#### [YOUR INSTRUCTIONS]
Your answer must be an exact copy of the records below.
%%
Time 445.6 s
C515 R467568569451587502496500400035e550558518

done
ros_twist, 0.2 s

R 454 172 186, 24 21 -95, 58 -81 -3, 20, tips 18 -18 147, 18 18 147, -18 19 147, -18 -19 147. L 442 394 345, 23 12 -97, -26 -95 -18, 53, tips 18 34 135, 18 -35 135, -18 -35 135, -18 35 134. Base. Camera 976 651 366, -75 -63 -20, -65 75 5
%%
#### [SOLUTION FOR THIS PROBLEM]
Time 445.6 s
C515 R467568569451587502496500400035e550558518

done
ros_twist, 0.2 s

R 454 172 186, 24 21 -95, 58 -81 -3, 20, tips 18 -18 147, 18 18 147, -18 19 147, -18 -19 147. L 442 394 345, 23 12 -97, -26 -95 -18, 53, tips 18 34 135, 18 -35 135, -18 -35 135, -18 35 134. Base. Camera 976 651 366, -75 -63 -20, -65 75 5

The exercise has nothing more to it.